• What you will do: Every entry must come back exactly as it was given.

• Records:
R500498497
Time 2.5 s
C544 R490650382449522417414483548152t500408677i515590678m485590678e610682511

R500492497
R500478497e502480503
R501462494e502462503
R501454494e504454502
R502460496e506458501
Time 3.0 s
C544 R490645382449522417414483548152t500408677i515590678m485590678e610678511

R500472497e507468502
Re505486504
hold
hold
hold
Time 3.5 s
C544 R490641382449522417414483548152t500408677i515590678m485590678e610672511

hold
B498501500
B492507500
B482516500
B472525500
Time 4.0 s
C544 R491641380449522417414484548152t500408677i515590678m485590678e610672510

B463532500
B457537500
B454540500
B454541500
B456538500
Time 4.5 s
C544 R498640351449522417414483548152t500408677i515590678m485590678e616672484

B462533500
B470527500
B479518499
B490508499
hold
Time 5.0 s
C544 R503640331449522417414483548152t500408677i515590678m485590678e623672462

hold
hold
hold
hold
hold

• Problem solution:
R500498497
Time 2.5 s
C544 R490650382449522417414483548152t500408677i515590678m485590678e610682511

R500492497
R500478497e502480503
R501462494e502462503
R501454494e504454502
R502460496e506458501
Time 3.0 s
C544 R490645382449522417414483548152t500408677i515590678m485590678e610678511

R500472497e507468502
Re505486504
hold
hold
hold
Time 3.5 s
C544 R490641382449522417414483548152t500408677i515590678m485590678e610672511

hold
B498501500
B492507500
B482516500
B472525500
Time 4.0 s
C544 R491641380449522417414484548152t500408677i515590678m485590678e610672510

B463532500
B457537500
B454540500
B454541500
B456538500
Time 4.5 s
C544 R498640351449522417414483548152t500408677i515590678m485590678e616672484

B462533500
B470527500
B479518499
B490508499
hold
Time 5.0 s
C544 R503640331449522417414483548152t500408677i515590678m485590678e623672462

hold
hold
hold
hold
hold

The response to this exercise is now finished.